E por revelar traumas de infância, em meio à obscuridade desta quarentena, reflito sobre alguns padrões de conduta. Dias difíceis, ficar preso aqui nesta casa, aqui nesta mente. E quando se abre a porta, é estranho botar o pé pra fora, parece que desaprendi.
Outro dano dos meus tempos de criança é o absoluto terror de passar vergonha. Sempre tímido e sem saber pertencer, eu buscava fugir de atenção e evitar a exposição, porque demonstrar quem eu era causava estranhamento e eu me acanhava com o julgamento alheio. Aos poucos, na vida, fui desenvolvendo uma relação traumática com a vergonha. Imagina isso, não poder mais errar? Um adolescente que não pode "pagar mico"? Errar é se humanizar, é se abrir ao aprendizado, e afinal a gente veio aqui para aprender errando, evoluir. Pois esse passo tão natural foi virando, na minha experiência, um agente vulnerante.
Eu tenho memórias muito claras de várias passagens em que aprendi o jeito certo das coisas quando cometi um erro e passei vergonha, porque ali se gerou uma ferida pelo embaraço. Acertos que, até hoje, quando repito, me trazem à mente o acanhamento que passei no momento do errar.
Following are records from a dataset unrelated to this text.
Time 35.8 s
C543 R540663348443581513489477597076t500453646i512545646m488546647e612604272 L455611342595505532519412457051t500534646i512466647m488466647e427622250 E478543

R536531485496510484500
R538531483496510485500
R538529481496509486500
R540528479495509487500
No frigir dos ovos, houve o aprendizado, mas que se guardou como uma lesão, maculada de carga traumática.
E quanto à rejeição (aquela minha outra avaria psicológica violenta), é o que me leva a retrair: ser rejeitado é um lembrete de que mostrei quem eu sou, me abri e expus, e não agradou - ou, em fazê-lo, a graça se perdeu. E então, o trauma da vergonha me acomete. Difícil visualizar a vergonha pela lente do racional e poder tomar uma decisão adulta a respeito; é difícil poder. O garoto, recluso, quer sim atenção.